All my family are going on a 'family' holiday without me and DC. That's parents, siblings plus partners and DC.
The idea first came about in 2022. At that time I let the organiser know when we would be available based on a CAO that has been in place for years. I'm not going to go into it but it's really not easy to move away from this order and also I wouldn't want to try unless it was a matter of life and death. Big backstory but suffice to say ex is very difficult.
Other family members don't have the same kinds of restrictions on when they can go.
Shortly after the initial discussion, a date and location was suggested. I immediately responded that it wouldn't work due to contact arrangements (which they should have known anyway from the details I had shared) and expected an alternative solution to be suggested, but instead it was just booked immediately and I was basically told it was hard luck. So I realised it wasn't important to them that we were there.
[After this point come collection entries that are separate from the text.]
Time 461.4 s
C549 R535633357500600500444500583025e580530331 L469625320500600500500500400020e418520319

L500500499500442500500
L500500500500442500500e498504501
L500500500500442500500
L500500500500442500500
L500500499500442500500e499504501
Some time later I was asked again by the organiser if I would go. I explained again why I couldn't but that a minor change to the dates would make it possible and wouldn't inconvenience anyone else. At this point original arrangements had fallen through so it was possible to change things as nothing was booked and it was still so far off anyway. I was told they would look into it but I heard nothing.
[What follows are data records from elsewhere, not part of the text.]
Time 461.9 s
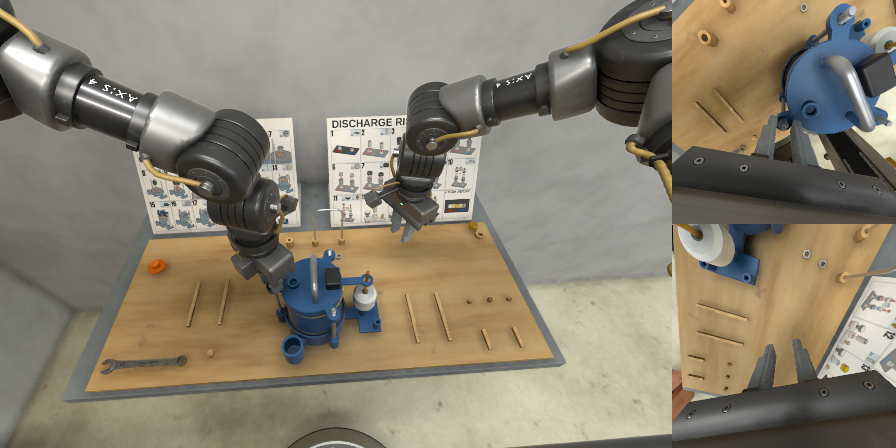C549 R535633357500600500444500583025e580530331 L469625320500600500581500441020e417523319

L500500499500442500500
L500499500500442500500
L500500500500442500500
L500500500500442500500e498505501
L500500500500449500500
As I understand it there have been several changes of plan since, but never in a way that would allow me and DC to attend.
Now it seems it is definitely going ahead, on the dates that don't work for us.
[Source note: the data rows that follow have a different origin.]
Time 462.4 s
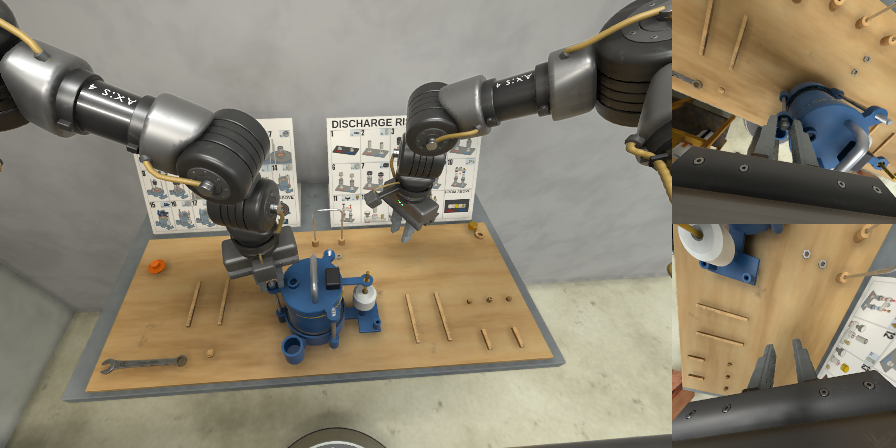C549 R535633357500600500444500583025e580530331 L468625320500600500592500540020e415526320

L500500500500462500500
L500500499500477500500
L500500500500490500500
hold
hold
So as not to drip feed, the organiser is paying but I would happily have paid for us anyway.
I haven't told DC the whole family will be going away without us and don't intend to if I can avoid it.
The organiser has had so many opportunities to change plans to accommodate my DC's availability and hasn't. And the others seem to be going along with it as if it doesn't matter if we aren't there.
I'm pretty much NC with the organiser now. I don't want to hold it against the rest of my family but wtf? AIBU to be pissed off? I feel so sad for my DC.